|PULIDO-LANDINEZ, MARTHA - University Of Colombia|
|WASHINGTON, PAUL - Mississippi State University|
|THORTON, JAY - Mississippi State University|
|BANDA, ALEJANDRO - Mississippi State University|
|SANCHEZ-INGUNZA, R - Former ARS Employee|
|DO NASCIMENTO, VLADIMIR - Federal University Of Rio Grande Do Sul|
|MAUEL, MICHAEL - Mississippi State University|
Submitted to: American Association of Avian Pathologist
Publication Type: Abstract Only
Publication Acceptance Date: 3/11/2013
Publication Date: 7/22/2013
Citation: Pulido-Landinez, M., Washington, P., Thorton, J., Banda, A., Sanchez-Ingunza, R., Guard, J.Y., Do Nascimento, V., Mauel, M. 2013. USE OF INTRAGENIC SEQUENCE RIBOTYPING (ISR) FOR SEROTYPING Salmonella OBTAINED FROM COMMERCIAL BIRDS AND POULTRY ENVIRONMENT IN MISSISSIPPI AND DETERMINATION OF THEIR ANTIBIOTIC RESISTANCE PATTERNS. American Association of Avian Pathologist. p. 13.
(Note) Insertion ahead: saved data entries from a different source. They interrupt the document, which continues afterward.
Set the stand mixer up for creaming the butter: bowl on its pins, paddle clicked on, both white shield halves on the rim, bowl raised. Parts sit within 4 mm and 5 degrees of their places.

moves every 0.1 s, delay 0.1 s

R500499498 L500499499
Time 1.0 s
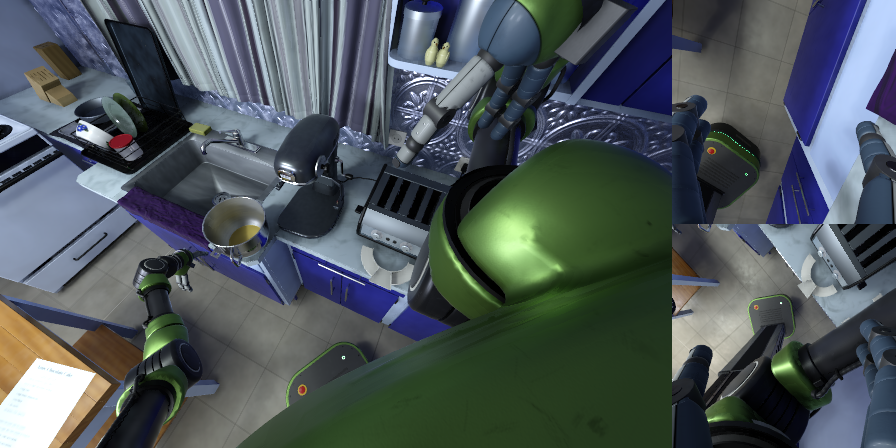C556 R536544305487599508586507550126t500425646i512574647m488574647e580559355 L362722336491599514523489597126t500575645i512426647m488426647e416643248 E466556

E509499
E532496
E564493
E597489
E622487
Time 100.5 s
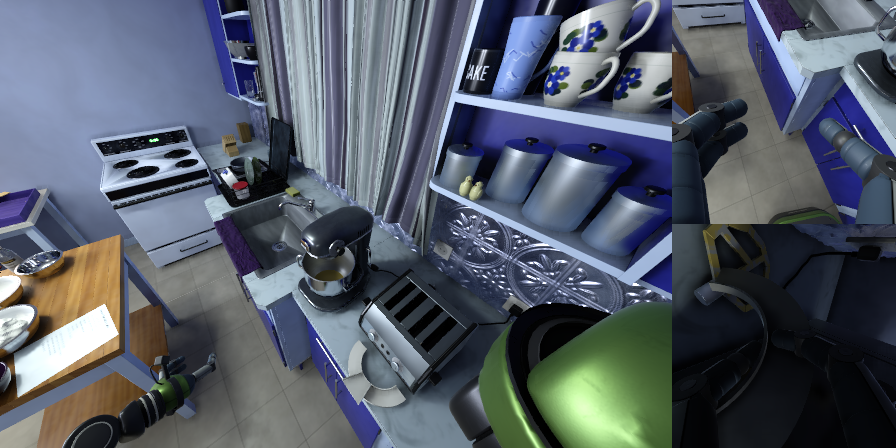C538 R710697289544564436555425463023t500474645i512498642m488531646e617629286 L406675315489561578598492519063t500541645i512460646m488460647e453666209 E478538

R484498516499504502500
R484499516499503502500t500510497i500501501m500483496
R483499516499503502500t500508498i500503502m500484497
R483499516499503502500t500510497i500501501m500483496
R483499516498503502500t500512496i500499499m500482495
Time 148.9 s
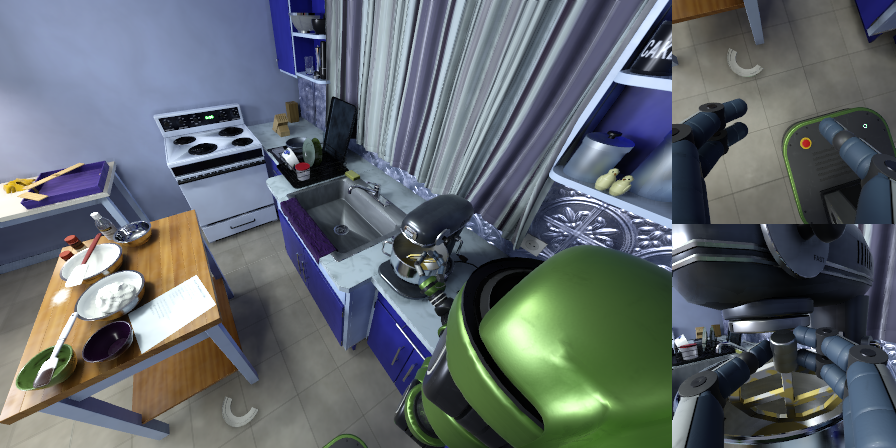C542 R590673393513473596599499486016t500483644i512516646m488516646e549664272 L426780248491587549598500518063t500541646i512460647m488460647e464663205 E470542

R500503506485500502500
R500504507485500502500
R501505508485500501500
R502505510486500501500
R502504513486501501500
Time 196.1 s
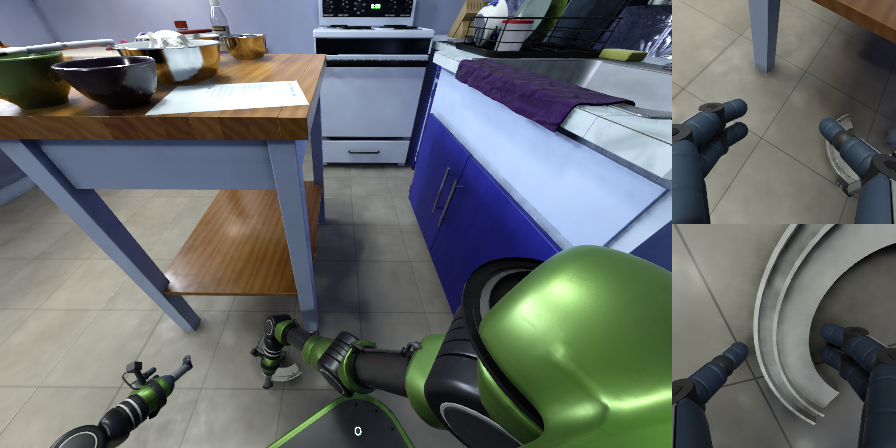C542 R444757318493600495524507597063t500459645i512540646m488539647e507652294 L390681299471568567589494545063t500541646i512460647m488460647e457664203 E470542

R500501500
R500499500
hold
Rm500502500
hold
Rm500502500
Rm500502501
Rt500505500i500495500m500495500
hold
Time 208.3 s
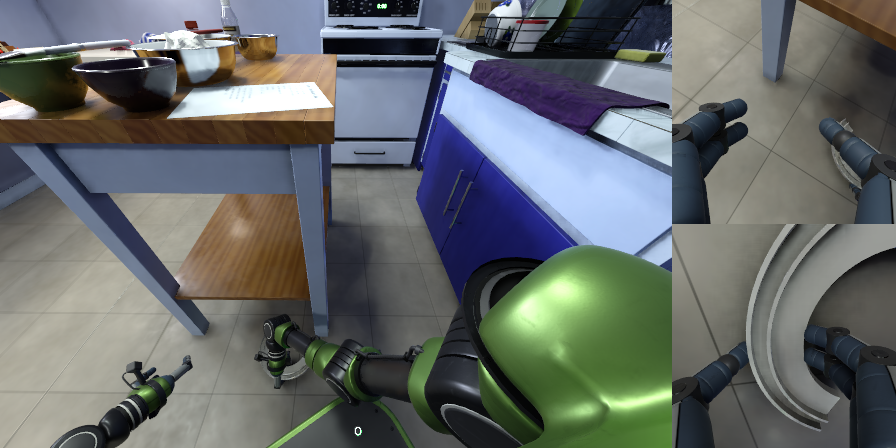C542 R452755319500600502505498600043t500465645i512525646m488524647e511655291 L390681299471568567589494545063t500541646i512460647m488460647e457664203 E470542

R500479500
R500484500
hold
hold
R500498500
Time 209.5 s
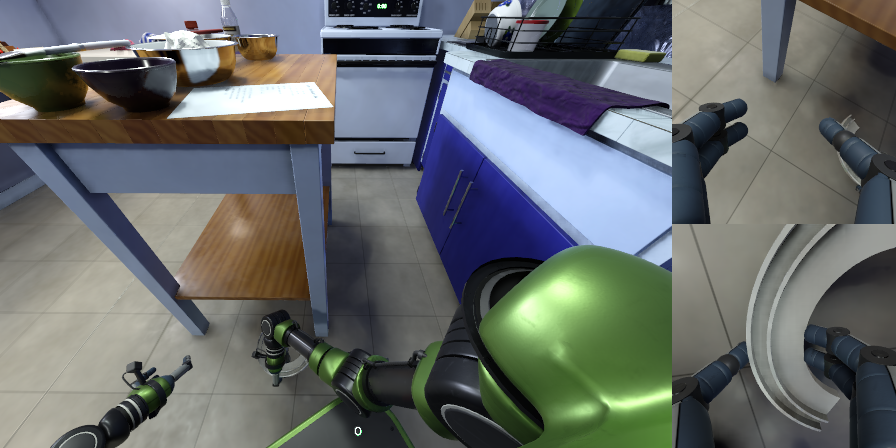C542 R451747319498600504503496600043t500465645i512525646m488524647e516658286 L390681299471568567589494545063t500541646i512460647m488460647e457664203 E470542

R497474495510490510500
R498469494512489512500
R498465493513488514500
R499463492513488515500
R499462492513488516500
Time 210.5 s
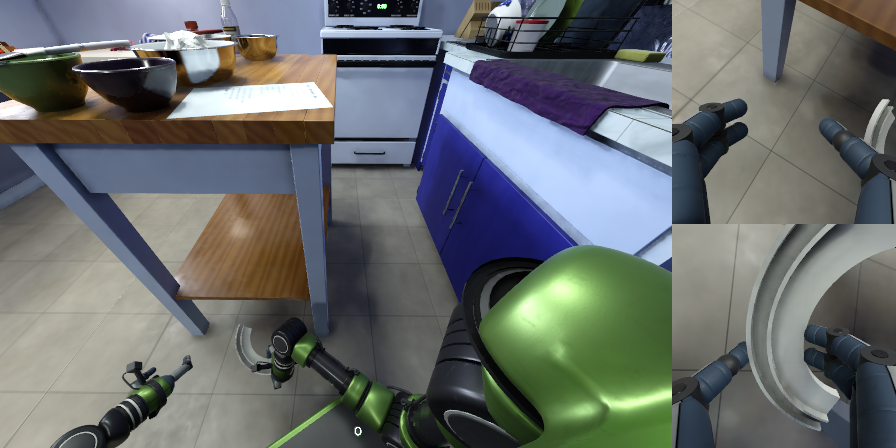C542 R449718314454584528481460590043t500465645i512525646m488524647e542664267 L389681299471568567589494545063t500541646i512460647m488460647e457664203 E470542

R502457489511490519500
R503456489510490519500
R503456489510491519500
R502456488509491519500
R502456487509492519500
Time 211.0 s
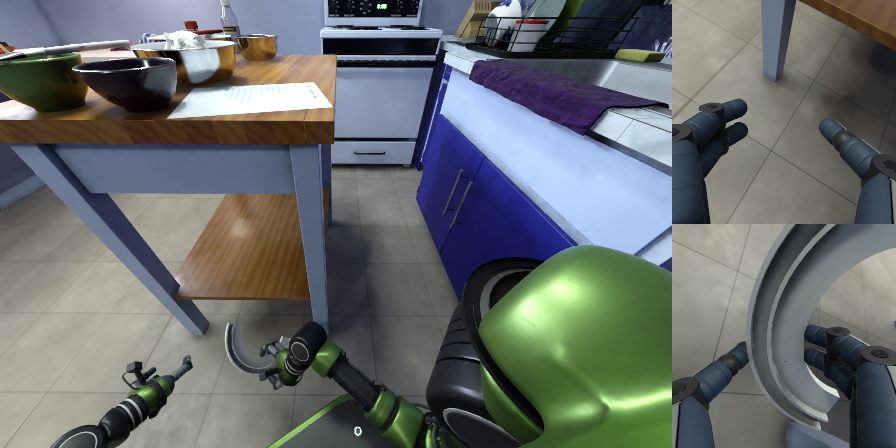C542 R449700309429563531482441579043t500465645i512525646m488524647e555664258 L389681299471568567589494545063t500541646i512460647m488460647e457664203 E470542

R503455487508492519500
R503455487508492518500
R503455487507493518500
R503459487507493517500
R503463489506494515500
Technical Abstract: The PCR method called Intergenic Sequence Ribotyping (ISR), detects the region neighboring the gene dkgB from the end of the 23S gene to the start of the gene tRNA aspU. It is hypothesized that the ISR may be a useful method to genotype Salmonella enterica. The purpose of this research is to compare the results obtained by ISR with those obtained with the traditional Kauffman-White-Le Minor (KWL) scheme (Performed by NVSL, Ames, IA) for the characterization and serotyping of Salmonella isolates from commercial birds and their environment included in the bacterial collection of the Poultry Research and Diagnostic Lab (PRDL). Furthermore, considering that the acquisition of antimicrobial resistance of Salmonella from poultry is a serious public health issue and that the National Antimicrobial Resistance Monitoring System (NARMS) establishes Salmonella as the sentinel organism of this system, in this study the Antibiotic Resistance Patterns (ARP) of selected S. enterica isolates (Enteritidis, Kentucky, Typhimurium, Montevideo, Mbandaka, 4,5,12 i:-, Bredeney and Saintpaul) were determined by Minimum Inhibitory Concentration (Sensititre Microbiologic Systems). By using ISR it was possible to serotype 50 Salmonella enterica isolates, the results determined by ISR were in agreement with KML in more than 92% of the cases. It was also possible to identify the possible presence of mixed serotypes. The antibiotic susceptibility test showed differences in ARP between Salmonella serotypes and within isolates of the same serotype. Results may be updated to include additional data prior to presentation.